Author: Felicitas Becker
Publisher: Cambridge University Press – 372 pages
Book Review by: Sonu Chandiram

The gross domestic product of Tanzania is $61 billion, ranking No. 75 and being in the second lowest quintile in a 2019 list of 186 countries compiled by the International Monetary Fund.

A better measure is GDP per capita (average annual economic product per person) and in that respect, the average Tanzanian produced just $1,134 of economic value in 2019, ranking No. 158 and being in the lowest quintile (Nos.150-187) in the IMF list of 187 countries for this measure.

Why Tanzania is among the poorest countries in the world is one of the topics explored by the author Felicitas Becker who had traveled to Tanzania to gather material for this book. More specifically, she points out to paradoxes, wherein government people make promises, do not deliver, and when questioned ‘Why?’ by voters, they give out a whole host of excuses.

In a single paragraph at the book’s beginning, these apparent quandaries are presented:

  1. Why is it that rural poverty in southern Tanzania appears to be both easy to explain and yet also mystifying?
  2. Why is it that ‘development’ is such a touchstone, when actual attempts at fostering development have been largely ephemeral and/or unpopular for decades?
  3. Why has the exportation of foodstuffs been emphasized over the exportation of migrant labor, when more is known about problems relating to the latter?
  4. Why is the ‘development industry’ going on despite its failure to break these dynamics?
  5. Why have ‘development planners’ often exaggerated their prospects to secure funding, repackaged old strategies as new to maintain their promise, and shifted blame to rural Africans for failure to meet their expectations they raised?

These questions are explored in depth in the seven chapters of this work we list below, sandwiched by Ms. Becker’s insights provided in the Introduction and Conclusion.

Introduction

  1. The End of Slavery, Famine, and Food Aid in Tunduru
  2. Changing Configurations of Poverty in the Colonial Southwest and the Myth of Communalism
  3. The Struggle to Trade
  4. Independence and the Rhetoric of Feasibility
  5. Villagisation and the Pursuit of Market Access
  6. The Politics of Development in the Era of Liberalisation
  7. Performing and Pursuing Development in Kineng’ene

Conclusion

I have found over many years of conversations I have had with people of varied backgrounds that one of the best ways to understand why they say what they say, and when they say something is to guess at their motivation. When guessing does not give me any clue, I simply ask them why they feel that way, and what do they plan to accomplish with their expressed course of action.

So one way to find answers to the seven questions raised above, is to ask those who made certain remarks (e.g. government people who made promises, but did not deliver) why they said what they said. If no measurable change has come forth in Tanzania over the decades (e.g. growth in GDP per capita), what was said, and what was done, if anything?

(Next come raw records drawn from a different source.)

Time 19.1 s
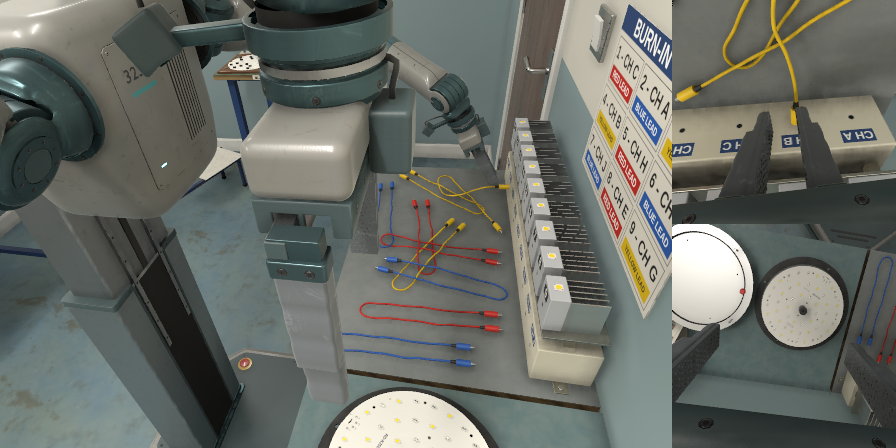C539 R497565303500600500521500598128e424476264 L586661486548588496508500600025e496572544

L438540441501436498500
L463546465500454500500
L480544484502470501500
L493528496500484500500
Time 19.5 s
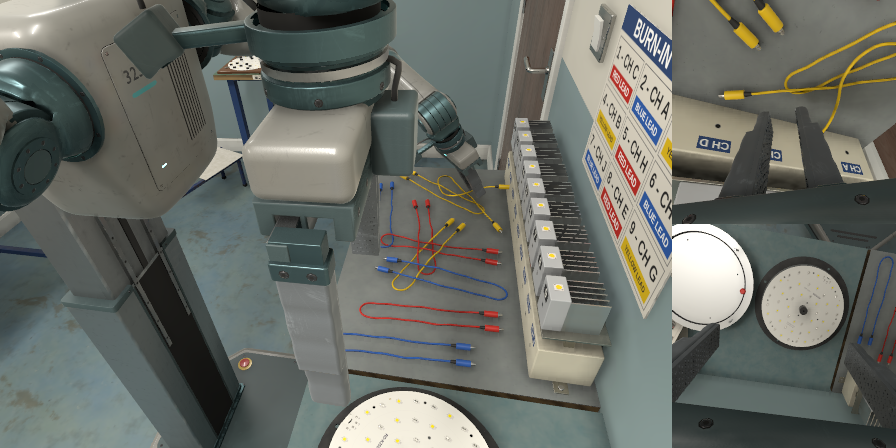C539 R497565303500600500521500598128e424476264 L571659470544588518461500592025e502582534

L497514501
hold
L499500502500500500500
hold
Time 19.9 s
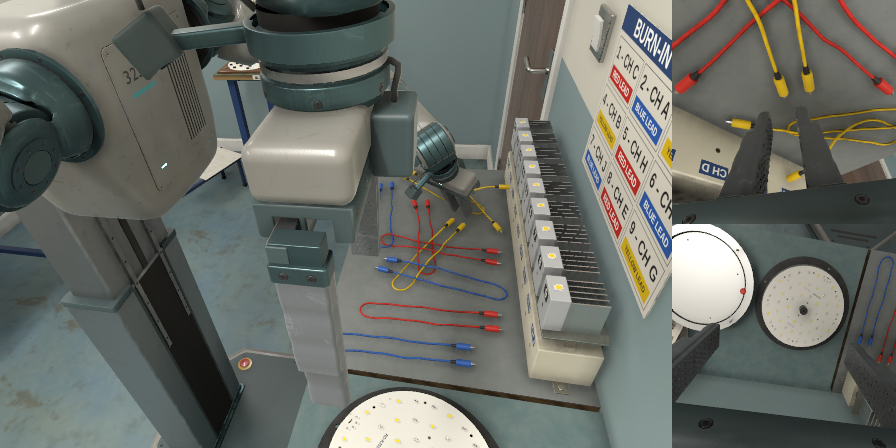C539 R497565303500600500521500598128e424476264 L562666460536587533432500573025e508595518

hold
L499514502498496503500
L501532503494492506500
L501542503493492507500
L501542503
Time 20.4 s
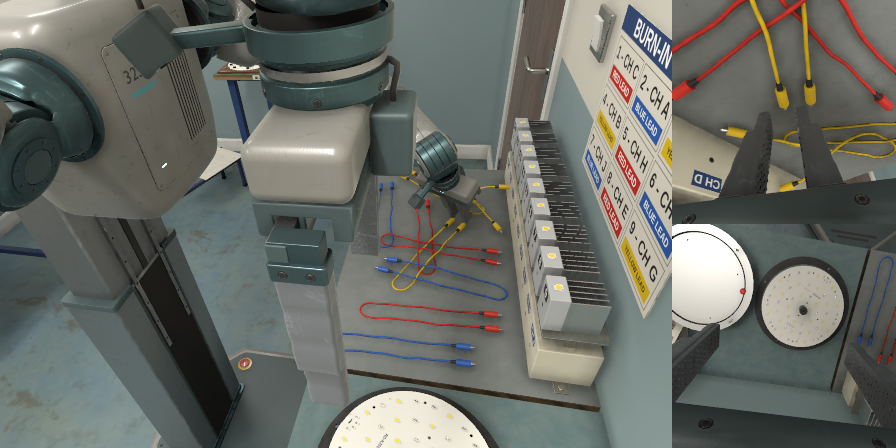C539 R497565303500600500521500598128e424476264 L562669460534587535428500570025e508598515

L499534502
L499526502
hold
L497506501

According to WorldoMeters, in 1989, total world GDP was close to $37 trillion. Today, 20 years later, it is over $87 trillion, representing a growth of about $50 trillion in 20 years, or an average annual growth of 2.5 percent. Tanzania’s GDP in 1994 (we could not find data for earlier years) was $4.5 billion. Today it is $61 billion. The increase of $56.5 billion over the last 25 years from 1994 to 2019 amounts to an average annual growth rate of 2.26 percent, a little bit lower than the world average of 2.5 percent.

Tanzania’s nominal GDP per capita was $463 in 1994, compared to $1,134 today, a growth of $671 in 25 years, averaging around $27, or about annual growth rate of 5.8 percent. While it’s good growth rate, the current $1,134 per capita GDP a year is extremely low.

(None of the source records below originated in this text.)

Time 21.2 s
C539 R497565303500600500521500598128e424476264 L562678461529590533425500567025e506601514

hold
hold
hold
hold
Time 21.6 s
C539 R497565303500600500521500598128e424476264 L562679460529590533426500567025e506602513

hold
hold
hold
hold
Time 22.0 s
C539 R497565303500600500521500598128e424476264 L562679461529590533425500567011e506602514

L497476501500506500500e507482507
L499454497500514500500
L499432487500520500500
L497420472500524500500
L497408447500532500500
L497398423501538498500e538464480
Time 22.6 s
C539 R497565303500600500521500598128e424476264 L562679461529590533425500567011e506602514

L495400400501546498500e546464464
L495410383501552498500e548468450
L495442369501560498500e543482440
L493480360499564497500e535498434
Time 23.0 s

Ms. Becker briefly writes in the Introduction about Bibi Amina, the grandmother of one of her research assistants. In 2000 when she met her while doing research for this hook, Bibi Amina was over 70 years old, did not own any land, and had been working the same ‘borrowed’ plot for decades. Having no access to fertilizer, that plot did not produce enough food to even meet her own needs, let alone sell it to generate cash to buy other needs.

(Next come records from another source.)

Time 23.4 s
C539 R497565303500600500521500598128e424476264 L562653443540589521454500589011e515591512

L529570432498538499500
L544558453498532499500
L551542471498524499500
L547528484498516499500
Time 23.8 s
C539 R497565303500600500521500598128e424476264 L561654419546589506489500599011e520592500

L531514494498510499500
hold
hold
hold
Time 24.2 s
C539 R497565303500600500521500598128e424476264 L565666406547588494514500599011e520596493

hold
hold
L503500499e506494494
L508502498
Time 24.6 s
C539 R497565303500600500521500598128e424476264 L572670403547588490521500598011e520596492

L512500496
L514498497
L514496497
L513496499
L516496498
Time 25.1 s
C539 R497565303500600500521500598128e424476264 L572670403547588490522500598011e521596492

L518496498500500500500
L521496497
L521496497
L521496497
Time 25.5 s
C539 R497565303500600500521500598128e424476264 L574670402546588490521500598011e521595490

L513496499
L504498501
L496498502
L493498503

Often, that poor old lady had to choose between eating her food or selling that food for other living needs. Becker writes: “…the problem that she could either eat her crops or earn cash from them, but not both, has been central to the constant recurrence of poverty here since the colonial period.”

With one of the world’s lowest per-capita GDP amounts, Tanzania has a long way to go to reach the world average. We wish residents of that country our wishes to better their income levels in the years to come, and congratulate the author for all the hard work and other resources she had put in to get this book written and published.

 

Author:

Felicitas Becker is Professor of African history at Ghent University, and has previously taught at SOAS University of London, Simon-Fraser University in Vancouver, and the University of Cambridge. Her PhD thesis from the University of Cambridge won the Ellen MacArthur Prize in economic history, and her first book Becoming Muslim in Mainland Tanzania, 1890-2000 (2008) obtained a British Academy postdoctoral fellowship publication award.

She is currently working on the interaction between notions of progress used in development discourse and those deployed by religious reformers in East Africa.